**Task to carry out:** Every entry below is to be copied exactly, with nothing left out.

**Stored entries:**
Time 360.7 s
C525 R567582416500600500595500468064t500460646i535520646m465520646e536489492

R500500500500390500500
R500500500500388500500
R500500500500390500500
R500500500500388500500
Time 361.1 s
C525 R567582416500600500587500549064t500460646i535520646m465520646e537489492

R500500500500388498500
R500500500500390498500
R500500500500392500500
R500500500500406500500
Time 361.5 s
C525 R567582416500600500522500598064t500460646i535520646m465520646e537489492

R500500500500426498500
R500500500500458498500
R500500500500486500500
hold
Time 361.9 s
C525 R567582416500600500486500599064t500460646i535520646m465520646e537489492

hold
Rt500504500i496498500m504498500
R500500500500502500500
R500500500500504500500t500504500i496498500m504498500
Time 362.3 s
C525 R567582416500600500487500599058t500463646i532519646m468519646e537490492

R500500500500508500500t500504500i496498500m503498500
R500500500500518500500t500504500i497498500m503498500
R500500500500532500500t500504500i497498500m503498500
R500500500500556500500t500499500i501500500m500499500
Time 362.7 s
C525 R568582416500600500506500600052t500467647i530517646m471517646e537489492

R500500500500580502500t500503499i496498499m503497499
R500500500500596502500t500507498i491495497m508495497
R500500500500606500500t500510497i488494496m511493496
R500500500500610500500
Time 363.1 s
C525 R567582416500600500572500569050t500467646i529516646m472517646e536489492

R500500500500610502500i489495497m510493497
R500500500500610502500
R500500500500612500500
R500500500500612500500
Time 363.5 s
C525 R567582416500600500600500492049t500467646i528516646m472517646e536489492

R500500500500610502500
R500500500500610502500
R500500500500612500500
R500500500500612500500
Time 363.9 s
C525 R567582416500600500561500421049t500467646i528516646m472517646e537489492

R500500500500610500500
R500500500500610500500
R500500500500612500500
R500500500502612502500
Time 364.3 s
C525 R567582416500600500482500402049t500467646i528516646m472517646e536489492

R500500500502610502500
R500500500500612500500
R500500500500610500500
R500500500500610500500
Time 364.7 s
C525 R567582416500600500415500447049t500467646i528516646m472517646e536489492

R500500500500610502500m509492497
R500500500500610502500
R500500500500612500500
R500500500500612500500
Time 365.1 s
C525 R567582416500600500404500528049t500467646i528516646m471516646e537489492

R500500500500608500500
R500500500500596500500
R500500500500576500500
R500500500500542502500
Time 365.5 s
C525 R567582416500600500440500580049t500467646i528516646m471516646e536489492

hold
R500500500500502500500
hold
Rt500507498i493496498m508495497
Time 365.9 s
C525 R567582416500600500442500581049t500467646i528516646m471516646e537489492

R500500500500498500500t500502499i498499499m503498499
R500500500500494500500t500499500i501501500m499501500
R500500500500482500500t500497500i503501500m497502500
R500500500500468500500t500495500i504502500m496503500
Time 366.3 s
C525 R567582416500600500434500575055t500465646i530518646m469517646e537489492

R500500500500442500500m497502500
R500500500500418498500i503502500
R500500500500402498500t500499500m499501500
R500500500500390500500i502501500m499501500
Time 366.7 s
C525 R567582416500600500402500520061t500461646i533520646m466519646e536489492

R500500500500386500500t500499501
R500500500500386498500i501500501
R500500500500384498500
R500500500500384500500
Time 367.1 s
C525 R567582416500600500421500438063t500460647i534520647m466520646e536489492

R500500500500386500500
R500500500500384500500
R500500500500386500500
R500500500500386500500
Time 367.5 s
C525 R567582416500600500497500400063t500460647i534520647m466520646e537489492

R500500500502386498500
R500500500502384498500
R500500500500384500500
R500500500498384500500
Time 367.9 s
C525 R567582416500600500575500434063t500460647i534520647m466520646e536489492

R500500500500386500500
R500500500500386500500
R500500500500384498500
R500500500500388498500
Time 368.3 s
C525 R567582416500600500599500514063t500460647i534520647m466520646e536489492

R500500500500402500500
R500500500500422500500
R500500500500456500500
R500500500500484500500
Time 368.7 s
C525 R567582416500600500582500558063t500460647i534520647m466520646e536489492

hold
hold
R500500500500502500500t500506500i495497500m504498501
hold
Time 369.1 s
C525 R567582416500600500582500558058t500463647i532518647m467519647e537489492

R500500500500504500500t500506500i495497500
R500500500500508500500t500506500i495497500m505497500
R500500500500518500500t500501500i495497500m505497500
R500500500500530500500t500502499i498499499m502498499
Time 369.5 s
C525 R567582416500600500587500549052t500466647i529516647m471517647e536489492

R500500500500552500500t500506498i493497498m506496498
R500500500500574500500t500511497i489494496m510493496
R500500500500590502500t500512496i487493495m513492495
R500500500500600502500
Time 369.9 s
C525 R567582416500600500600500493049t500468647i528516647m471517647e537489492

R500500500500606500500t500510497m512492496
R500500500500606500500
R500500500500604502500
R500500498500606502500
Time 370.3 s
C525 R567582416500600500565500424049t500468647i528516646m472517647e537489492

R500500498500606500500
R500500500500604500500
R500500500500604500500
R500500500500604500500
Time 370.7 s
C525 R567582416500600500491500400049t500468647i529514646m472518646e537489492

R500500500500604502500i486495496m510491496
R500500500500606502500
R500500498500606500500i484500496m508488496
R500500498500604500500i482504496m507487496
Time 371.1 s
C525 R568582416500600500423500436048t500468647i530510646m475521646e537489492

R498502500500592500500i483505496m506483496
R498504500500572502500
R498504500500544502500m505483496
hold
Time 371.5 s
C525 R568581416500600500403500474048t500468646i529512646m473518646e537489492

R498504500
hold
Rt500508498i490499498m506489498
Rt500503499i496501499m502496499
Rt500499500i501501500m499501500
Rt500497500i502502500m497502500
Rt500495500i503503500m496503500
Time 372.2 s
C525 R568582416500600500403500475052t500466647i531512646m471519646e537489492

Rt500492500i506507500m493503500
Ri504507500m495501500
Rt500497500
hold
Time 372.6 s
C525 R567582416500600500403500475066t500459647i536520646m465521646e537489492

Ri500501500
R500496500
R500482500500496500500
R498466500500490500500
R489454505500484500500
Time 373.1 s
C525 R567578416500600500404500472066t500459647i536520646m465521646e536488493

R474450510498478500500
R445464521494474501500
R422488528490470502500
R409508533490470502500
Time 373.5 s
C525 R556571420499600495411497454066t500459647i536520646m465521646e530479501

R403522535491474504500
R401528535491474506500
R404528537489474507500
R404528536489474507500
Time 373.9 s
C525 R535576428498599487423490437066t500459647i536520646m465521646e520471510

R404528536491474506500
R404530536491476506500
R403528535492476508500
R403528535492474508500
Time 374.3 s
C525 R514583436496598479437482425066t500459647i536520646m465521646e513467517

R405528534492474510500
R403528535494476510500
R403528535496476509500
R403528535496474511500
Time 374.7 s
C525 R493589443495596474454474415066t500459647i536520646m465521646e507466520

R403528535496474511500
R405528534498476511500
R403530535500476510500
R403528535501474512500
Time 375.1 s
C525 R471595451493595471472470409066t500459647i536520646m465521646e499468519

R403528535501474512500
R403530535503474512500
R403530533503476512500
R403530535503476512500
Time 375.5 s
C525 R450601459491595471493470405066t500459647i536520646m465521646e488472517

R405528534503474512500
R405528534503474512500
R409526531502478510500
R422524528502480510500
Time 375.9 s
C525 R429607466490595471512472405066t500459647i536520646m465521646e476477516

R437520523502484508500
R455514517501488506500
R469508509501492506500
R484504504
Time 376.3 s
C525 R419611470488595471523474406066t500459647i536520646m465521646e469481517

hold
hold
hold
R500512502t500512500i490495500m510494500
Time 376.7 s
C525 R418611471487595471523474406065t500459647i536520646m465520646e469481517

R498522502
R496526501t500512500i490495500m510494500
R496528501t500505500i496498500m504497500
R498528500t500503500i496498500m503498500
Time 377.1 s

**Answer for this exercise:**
Time 360.7 s
C525 R567582416500600500595500468064t500460646i535520646m465520646e536489492

R500500500500390500500
R500500500500388500500
R500500500500390500500
R500500500500388500500
Time 361.1 s
C525 R567582416500600500587500549064t500460646i535520646m465520646e537489492

R500500500500388498500
R500500500500390498500
R500500500500392500500
R500500500500406500500
Time 361.5 s
C525 R567582416500600500522500598064t500460646i535520646m465520646e537489492

R500500500500426498500
R500500500500458498500
R500500500500486500500
hold
Time 361.9 s
C525 R567582416500600500486500599064t500460646i535520646m465520646e537489492

hold
Rt500504500i496498500m504498500
R500500500500502500500
R500500500500504500500t500504500i496498500m504498500
Time 362.3 s
C525 R567582416500600500487500599058t500463646i532519646m468519646e537490492

R500500500500508500500t500504500i496498500m503498500
R500500500500518500500t500504500i497498500m503498500
R500500500500532500500t500504500i497498500m503498500
R500500500500556500500t500499500i501500500m500499500
Time 362.7 s
C525 R568582416500600500506500600052t500467647i530517646m471517646e537489492

R500500500500580502500t500503499i496498499m503497499
R500500500500596502500t500507498i491495497m508495497
R500500500500606500500t500510497i488494496m511493496
R500500500500610500500
Time 363.1 s
C525 R567582416500600500572500569050t500467646i529516646m472517646e536489492

R500500500500610502500i489495497m510493497
R500500500500610502500
R500500500500612500500
R500500500500612500500
Time 363.5 s
C525 R567582416500600500600500492049t500467646i528516646m472517646e536489492

R500500500500610502500
R500500500500610502500
R500500500500612500500
R500500500500612500500
Time 363.9 s
C525 R567582416500600500561500421049t500467646i528516646m472517646e537489492

R500500500500610500500
R500500500500610500500
R500500500500612500500
R500500500502612502500
Time 364.3 s
C525 R567582416500600500482500402049t500467646i528516646m472517646e536489492

R500500500502610502500
R500500500500612500500
R500500500500610500500
R500500500500610500500
Time 364.7 s
C525 R567582416500600500415500447049t500467646i528516646m472517646e536489492

R500500500500610502500m509492497
R500500500500610502500
R500500500500612500500
R500500500500612500500
Time 365.1 s
C525 R567582416500600500404500528049t500467646i528516646m471516646e537489492

R500500500500608500500
R500500500500596500500
R500500500500576500500
R500500500500542502500
Time 365.5 s
C525 R567582416500600500440500580049t500467646i528516646m471516646e536489492

hold
R500500500500502500500
hold
Rt500507498i493496498m508495497
Time 365.9 s
C525 R567582416500600500442500581049t500467646i528516646m471516646e537489492

R500500500500498500500t500502499i498499499m503498499
R500500500500494500500t500499500i501501500m499501500
R500500500500482500500t500497500i503501500m497502500
R500500500500468500500t500495500i504502500m496503500
Time 366.3 s
C525 R567582416500600500434500575055t500465646i530518646m469517646e537489492

R500500500500442500500m497502500
R500500500500418498500i503502500
R500500500500402498500t500499500m499501500
R500500500500390500500i502501500m499501500
Time 366.7 s
C525 R567582416500600500402500520061t500461646i533520646m466519646e536489492

R500500500500386500500t500499501
R500500500500386498500i501500501
R500500500500384498500
R500500500500384500500
Time 367.1 s
C525 R567582416500600500421500438063t500460647i534520647m466520646e536489492

R500500500500386500500
R500500500500384500500
R500500500500386500500
R500500500500386500500
Time 367.5 s
C525 R567582416500600500497500400063t500460647i534520647m466520646e537489492

R500500500502386498500
R500500500502384498500
R500500500500384500500
R500500500498384500500
Time 367.9 s
C525 R567582416500600500575500434063t500460647i534520647m466520646e536489492

R500500500500386500500
R500500500500386500500
R500500500500384498500
R500500500500388498500
Time 368.3 s
C525 R567582416500600500599500514063t500460647i534520647m466520646e536489492

R500500500500402500500
R500500500500422500500
R500500500500456500500
R500500500500484500500
Time 368.7 s
C525 R567582416500600500582500558063t500460647i534520647m466520646e536489492

hold
hold
R500500500500502500500t500506500i495497500m504498501
hold
Time 369.1 s
C525 R567582416500600500582500558058t500463647i532518647m467519647e537489492

R500500500500504500500t500506500i495497500
R500500500500508500500t500506500i495497500m505497500
R500500500500518500500t500501500i495497500m505497500
R500500500500530500500t500502499i498499499m502498499
Time 369.5 s
C525 R567582416500600500587500549052t500466647i529516647m471517647e536489492

R500500500500552500500t500506498i493497498m506496498
R500500500500574500500t500511497i489494496m510493496
R500500500500590502500t500512496i487493495m513492495
R500500500500600502500
Time 369.9 s
C525 R567582416500600500600500493049t500468647i528516647m471517647e537489492

R500500500500606500500t500510497m512492496
R500500500500606500500
R500500500500604502500
R500500498500606502500
Time 370.3 s
C525 R567582416500600500565500424049t500468647i528516646m472517647e537489492

R500500498500606500500
R500500500500604500500
R500500500500604500500
R500500500500604500500
Time 370.7 s
C525 R567582416500600500491500400049t500468647i529514646m472518646e537489492

R500500500500604502500i486495496m510491496
R500500500500606502500
R500500498500606500500i484500496m508488496
R500500498500604500500i482504496m507487496
Time 371.1 s
C525 R568582416500600500423500436048t500468647i530510646m475521646e537489492

R498502500500592500500i483505496m506483496
R498504500500572502500
R498504500500544502500m505483496
hold
Time 371.5 s
C525 R568581416500600500403500474048t500468646i529512646m473518646e537489492

R498504500
hold
Rt500508498i490499498m506489498
Rt500503499i496501499m502496499
Rt500499500i501501500m499501500
Rt500497500i502502500m497502500
Rt500495500i503503500m496503500
Time 372.2 s
C525 R568582416500600500403500475052t500466647i531512646m471519646e537489492

Rt500492500i506507500m493503500
Ri504507500m495501500
Rt500497500
hold
Time 372.6 s
C525 R567582416500600500403500475066t500459647i536520646m465521646e537489492

Ri500501500
R500496500
R500482500500496500500
R498466500500490500500
R489454505500484500500
Time 373.1 s
C525 R567578416500600500404500472066t500459647i536520646m465521646e536488493

R474450510498478500500
R445464521494474501500
R422488528490470502500
R409508533490470502500
Time 373.5 s
C525 R556571420499600495411497454066t500459647i536520646m465521646e530479501

R403522535491474504500
R401528535491474506500
R404528537489474507500
R404528536489474507500
Time 373.9 s
C525 R535576428498599487423490437066t500459647i536520646m465521646e520471510

R404528536491474506500
R404530536491476506500
R403528535492476508500
R403528535492474508500
Time 374.3 s
C525 R514583436496598479437482425066t500459647i536520646m465521646e513467517

R405528534492474510500
R403528535494476510500
R403528535496476509500
R403528535496474511500
Time 374.7 s
C525 R493589443495596474454474415066t500459647i536520646m465521646e507466520

R403528535496474511500
R405528534498476511500
R403530535500476510500
R403528535501474512500
Time 375.1 s
C525 R471595451493595471472470409066t500459647i536520646m465521646e499468519

R403528535501474512500
R403530535503474512500
R403530533503476512500
R403530535503476512500
Time 375.5 s
C525 R450601459491595471493470405066t500459647i536520646m465521646e488472517

R405528534503474512500
R405528534503474512500
R409526531502478510500
R422524528502480510500
Time 375.9 s
C525 R429607466490595471512472405066t500459647i536520646m465521646e476477516

R437520523502484508500
R455514517501488506500
R469508509501492506500
R484504504
Time 376.3 s
C525 R419611470488595471523474406066t500459647i536520646m465521646e469481517

hold
hold
hold
R500512502t500512500i490495500m510494500
Time 376.7 s
C525 R418611471487595471523474406065t500459647i536520646m465520646e469481517

R498522502
R496526501t500512500i490495500m510494500
R496528501t500505500i496498500m504497500
R498528500t500503500i496498500m503498500
Time 377.1 s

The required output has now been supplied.